This study identifies a systematic optimistic bias in Brazil’s official Natural Inflow Energy (NIE) long-term forecasts, with bias magnitude escalating markedly with lead time—reaching 6%–108% across 1–24 steps for the Southeast and Northeast subsystems—thereby threatening hydropower scheduling security, energy planning reliability, and electricity market pricing. Employing rolling-window forecasting evaluation coupled with rigorous statistical significance testing, the work is the first to systematically quantify and validate the spatiotemporal evolution of this bias. Based on these findings, we propose a dynamic NIE forecast monitoring framework tailored for hydropower systems, enabling real-time bias detection and root-cause attribution. The results deliver an actionable methodology for regulatory authorities to assess forecast quality and inform targeted monitoring interventions, thereby bridging a critical gap in the closed-loop management of hydrological forecast quality—both in research and operational practice.

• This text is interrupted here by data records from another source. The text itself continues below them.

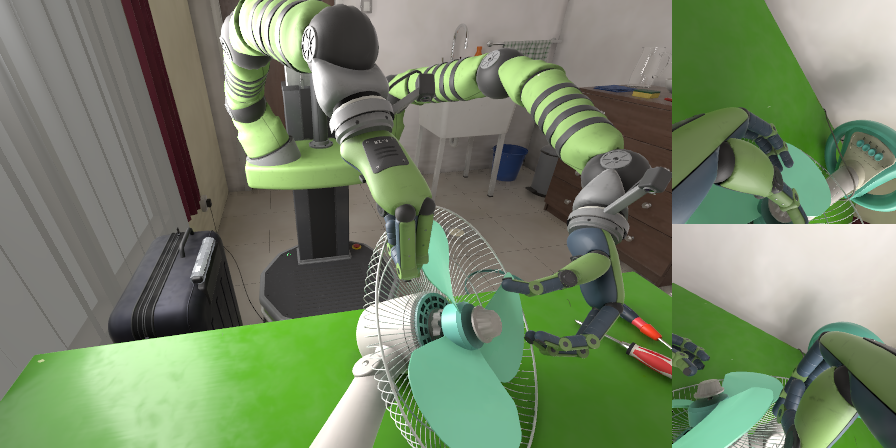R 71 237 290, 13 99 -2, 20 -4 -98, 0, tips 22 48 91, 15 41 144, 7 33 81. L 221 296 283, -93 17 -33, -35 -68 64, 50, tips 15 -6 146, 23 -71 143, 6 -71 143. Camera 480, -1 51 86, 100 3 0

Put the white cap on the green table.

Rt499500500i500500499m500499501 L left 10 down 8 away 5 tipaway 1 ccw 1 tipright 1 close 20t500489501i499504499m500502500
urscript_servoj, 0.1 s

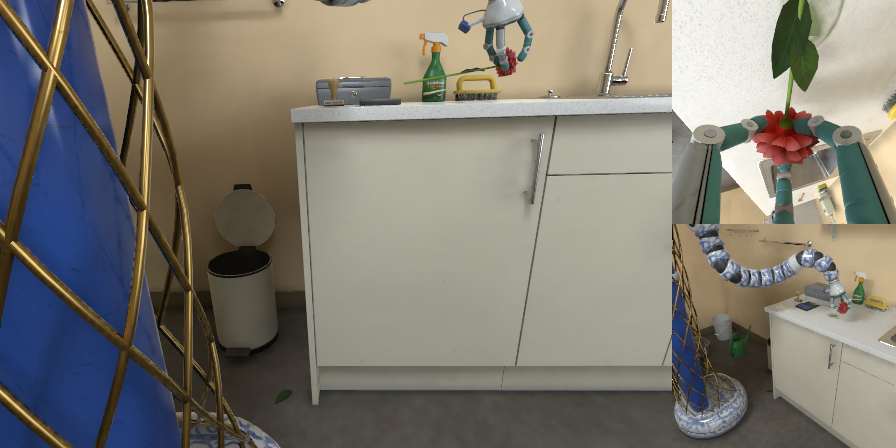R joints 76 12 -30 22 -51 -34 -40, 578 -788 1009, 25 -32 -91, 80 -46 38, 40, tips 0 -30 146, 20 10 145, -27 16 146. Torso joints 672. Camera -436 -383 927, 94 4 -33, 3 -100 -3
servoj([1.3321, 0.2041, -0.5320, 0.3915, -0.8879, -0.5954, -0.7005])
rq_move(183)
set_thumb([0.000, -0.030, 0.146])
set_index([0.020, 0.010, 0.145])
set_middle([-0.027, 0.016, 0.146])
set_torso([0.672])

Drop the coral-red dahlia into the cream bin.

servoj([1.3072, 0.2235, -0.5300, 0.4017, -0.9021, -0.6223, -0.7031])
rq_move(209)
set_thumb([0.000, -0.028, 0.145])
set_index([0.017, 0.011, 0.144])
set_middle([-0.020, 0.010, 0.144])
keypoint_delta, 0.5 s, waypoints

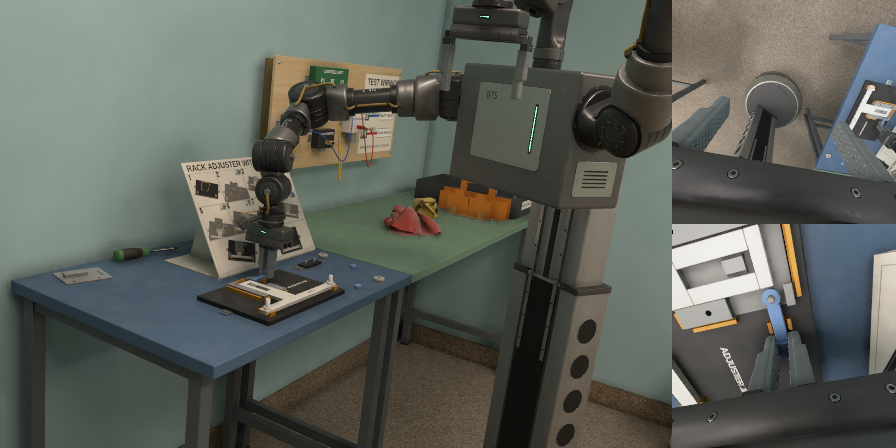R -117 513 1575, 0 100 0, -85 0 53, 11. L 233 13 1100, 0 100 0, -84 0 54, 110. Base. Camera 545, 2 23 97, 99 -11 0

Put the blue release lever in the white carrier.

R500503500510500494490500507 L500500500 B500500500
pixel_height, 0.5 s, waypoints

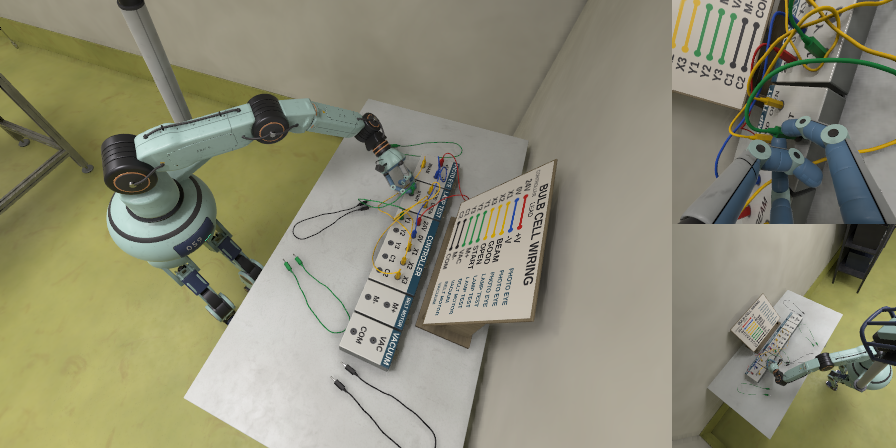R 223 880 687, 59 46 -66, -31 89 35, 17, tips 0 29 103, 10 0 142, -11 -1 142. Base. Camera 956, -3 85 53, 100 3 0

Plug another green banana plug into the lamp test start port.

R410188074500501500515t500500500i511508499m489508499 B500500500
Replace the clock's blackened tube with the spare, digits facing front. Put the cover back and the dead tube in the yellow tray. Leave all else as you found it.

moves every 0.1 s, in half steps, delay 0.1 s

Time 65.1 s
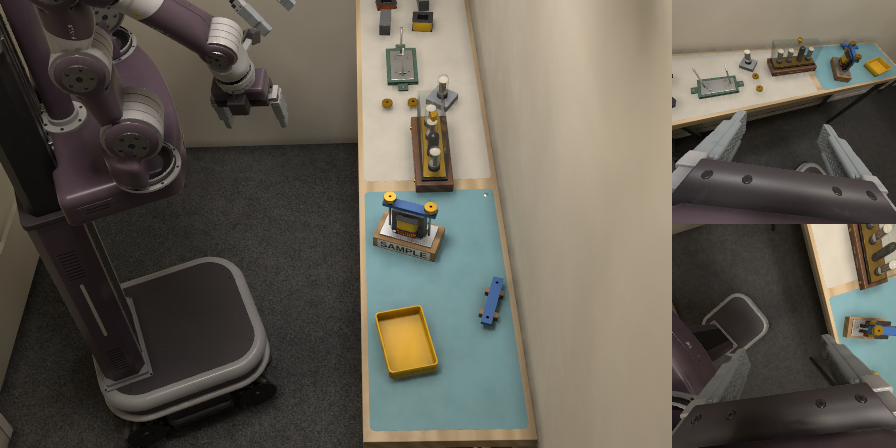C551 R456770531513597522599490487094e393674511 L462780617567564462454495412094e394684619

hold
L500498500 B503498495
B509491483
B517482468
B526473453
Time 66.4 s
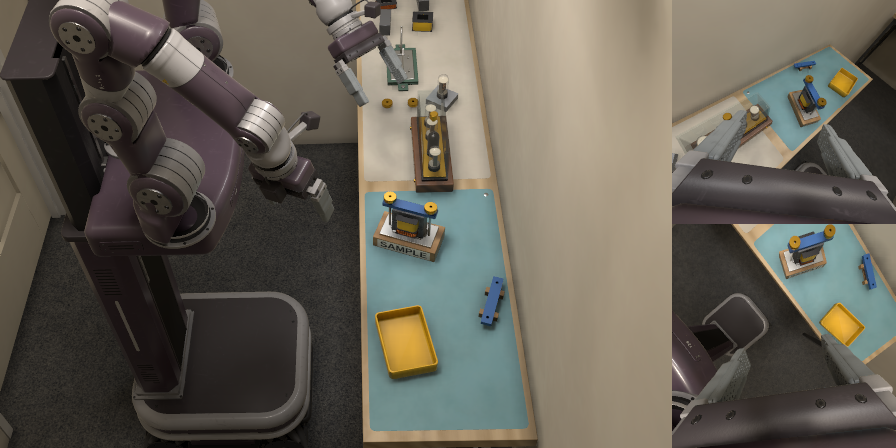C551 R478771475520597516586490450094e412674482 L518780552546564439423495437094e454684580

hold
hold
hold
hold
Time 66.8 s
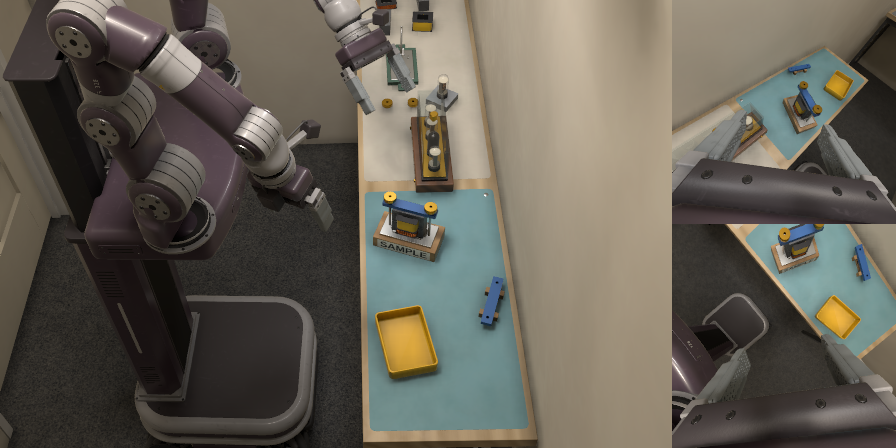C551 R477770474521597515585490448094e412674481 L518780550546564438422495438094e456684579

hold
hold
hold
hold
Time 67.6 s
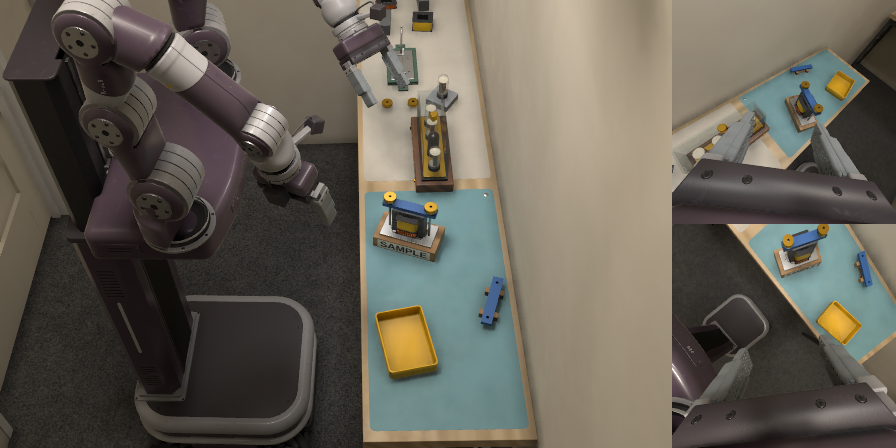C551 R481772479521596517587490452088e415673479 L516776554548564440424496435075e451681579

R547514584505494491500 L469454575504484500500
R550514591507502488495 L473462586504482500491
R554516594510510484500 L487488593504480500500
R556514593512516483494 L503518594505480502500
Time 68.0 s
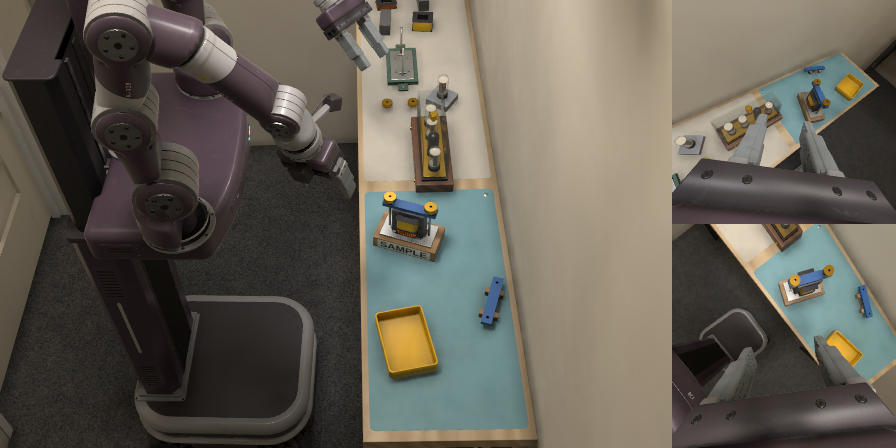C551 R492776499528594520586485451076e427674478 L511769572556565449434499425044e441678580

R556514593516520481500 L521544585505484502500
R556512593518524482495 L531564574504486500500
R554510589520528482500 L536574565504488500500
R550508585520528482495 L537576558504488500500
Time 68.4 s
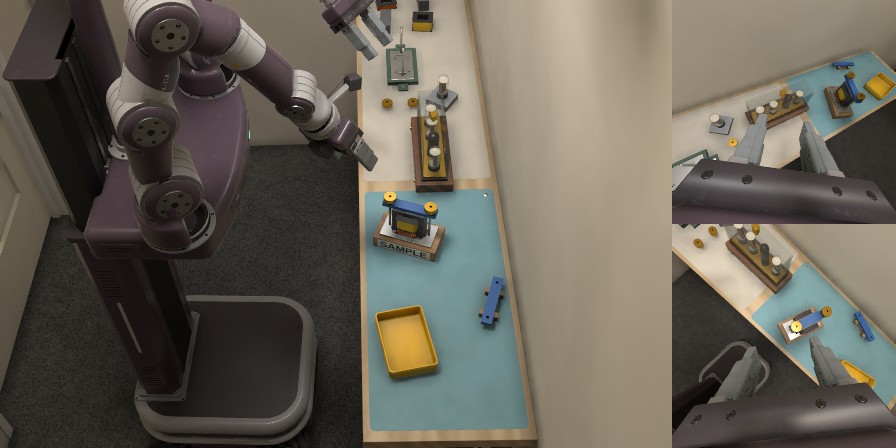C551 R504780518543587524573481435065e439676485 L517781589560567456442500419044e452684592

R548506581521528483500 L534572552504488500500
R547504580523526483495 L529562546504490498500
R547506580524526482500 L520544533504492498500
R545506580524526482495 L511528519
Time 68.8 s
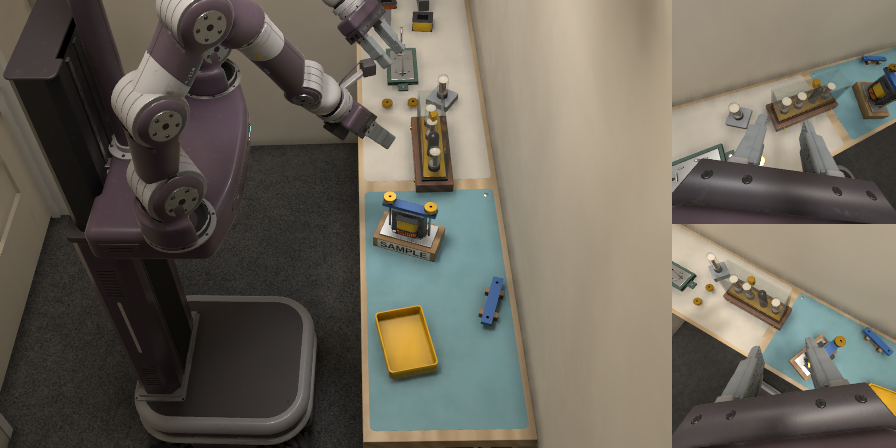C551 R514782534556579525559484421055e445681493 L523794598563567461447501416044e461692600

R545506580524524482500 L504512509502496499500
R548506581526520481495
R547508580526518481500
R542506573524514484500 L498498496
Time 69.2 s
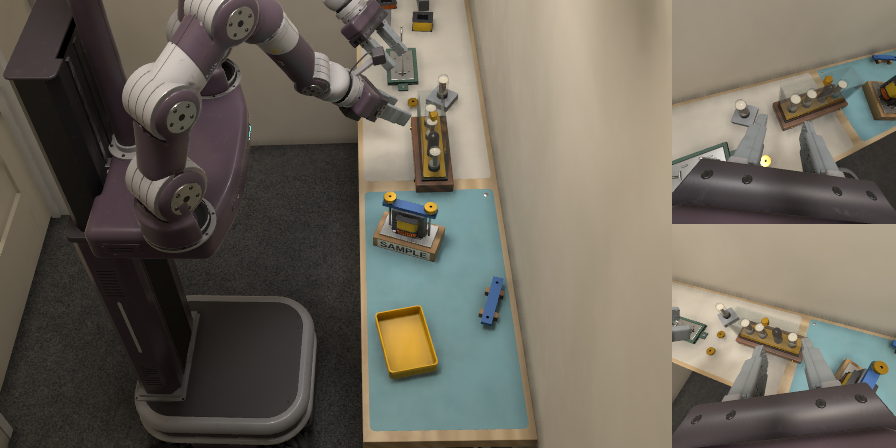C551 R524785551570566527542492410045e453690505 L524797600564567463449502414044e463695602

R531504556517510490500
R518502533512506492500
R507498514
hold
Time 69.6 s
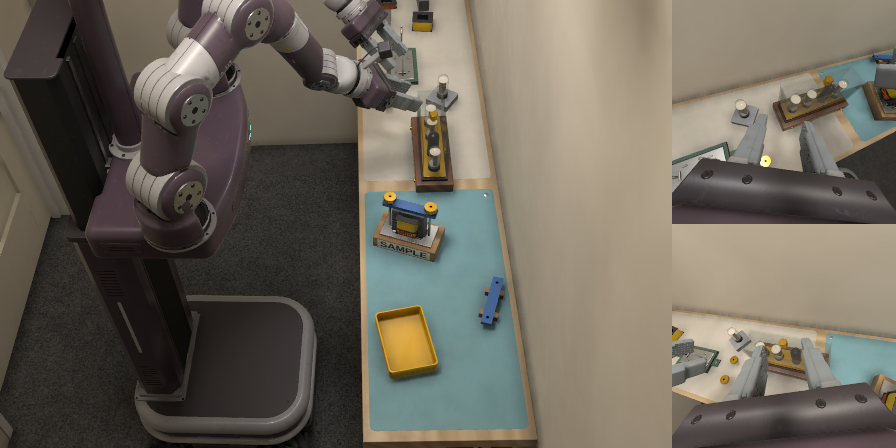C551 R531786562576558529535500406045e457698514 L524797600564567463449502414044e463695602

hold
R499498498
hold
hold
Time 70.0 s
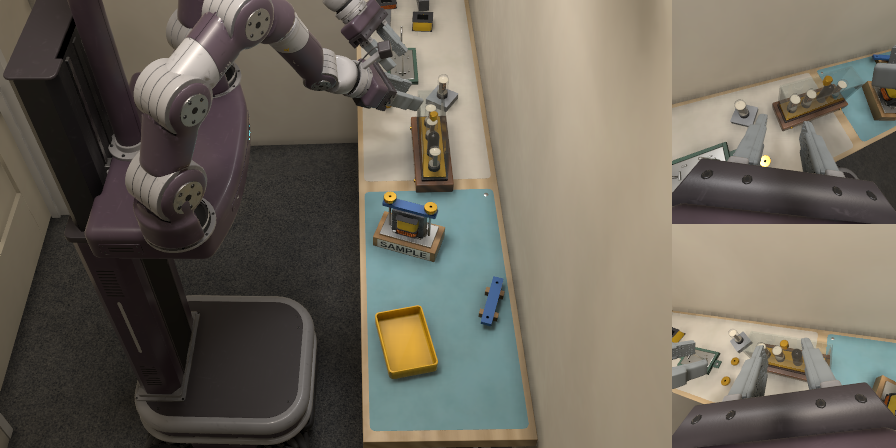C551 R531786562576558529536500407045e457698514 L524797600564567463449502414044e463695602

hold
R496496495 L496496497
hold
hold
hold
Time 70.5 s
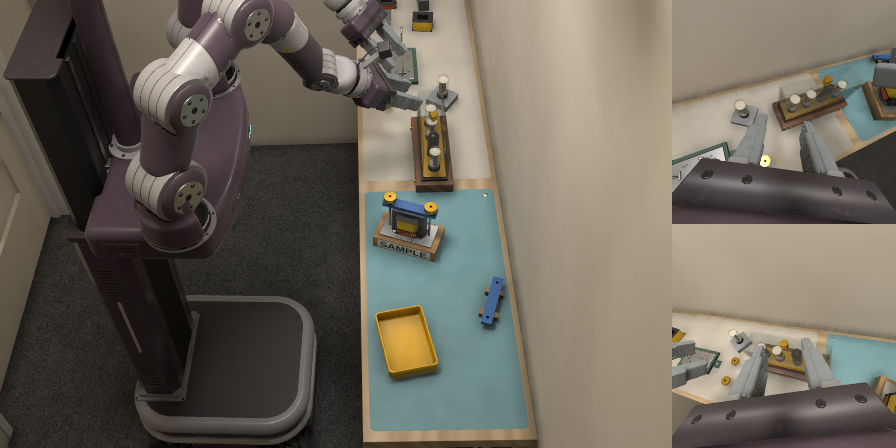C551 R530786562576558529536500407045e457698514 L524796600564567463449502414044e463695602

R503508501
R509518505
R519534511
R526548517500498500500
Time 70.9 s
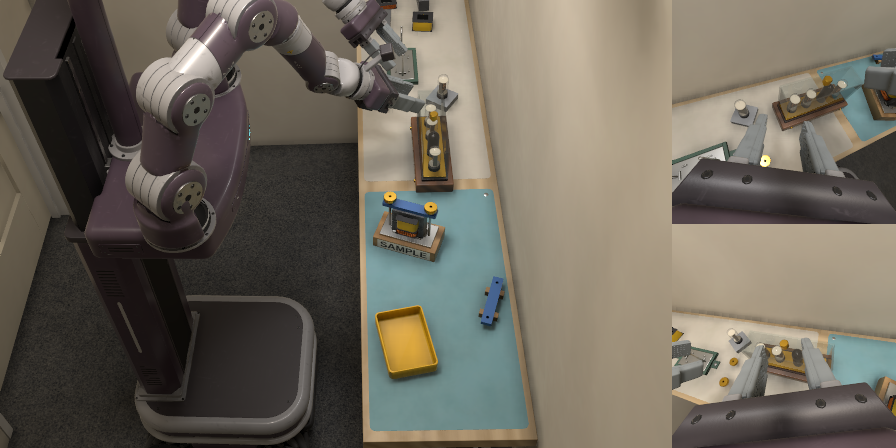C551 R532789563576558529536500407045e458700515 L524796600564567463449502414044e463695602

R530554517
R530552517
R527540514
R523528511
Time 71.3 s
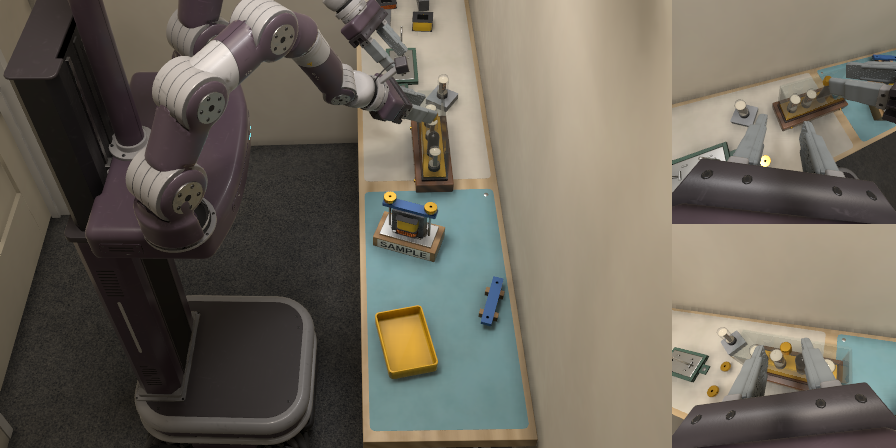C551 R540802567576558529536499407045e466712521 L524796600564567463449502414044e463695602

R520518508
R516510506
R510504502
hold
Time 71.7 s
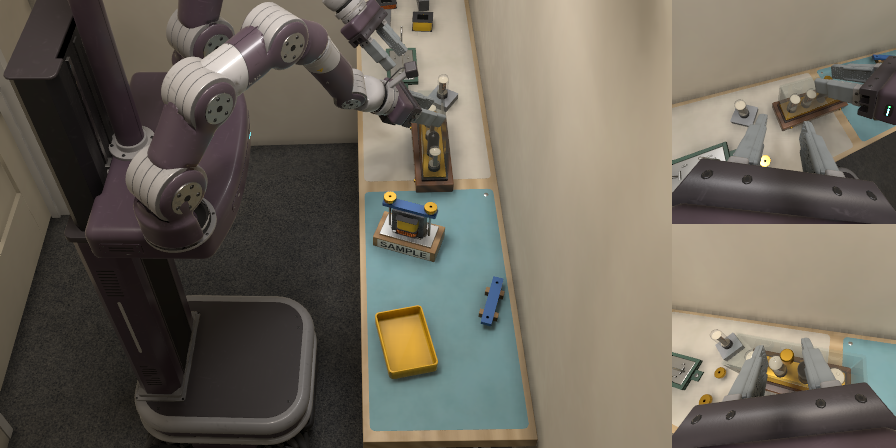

Hydroelectricity accounted for roughly 66% of the total generation in Brazil in 2023 and addressed most of the intermittency of wind and solar generation. Thus, one of the most important steps in the operation planning of this country is the forecast of the natural inflow energy (NIE) time series, an approximation of the energetic value of the water inflows. To manage water resources over time, the Brazilian system operator performs long-term forecasts for the NIE to assess the water values through long-term hydrothermal planning models, which are then used to define the short-term merit order in day-ahead scheduling. Therefore, monitoring optimistic bias in NIE forecasts is crucial to prevent an optimistic view of future system conditions and subsequent riskier storage policies. In this article, we investigate and showcase strong evidence of an optimistic bias in the official NIE forecasts, with predicted values consistently exceeding the observations over the past 12 years in the two main subsystems (Southeast and Northeast). Rolling window out-of-sample tests conducted with real data demonstrate that the official forecast model exhibits a statistically significant bias of 6%, 13%, 18%, and 23% for 1, 6, 12, and 24 steps ahead in the Southeast subsystem, and 19%, 57%, 80%, and 108% in the Northeast.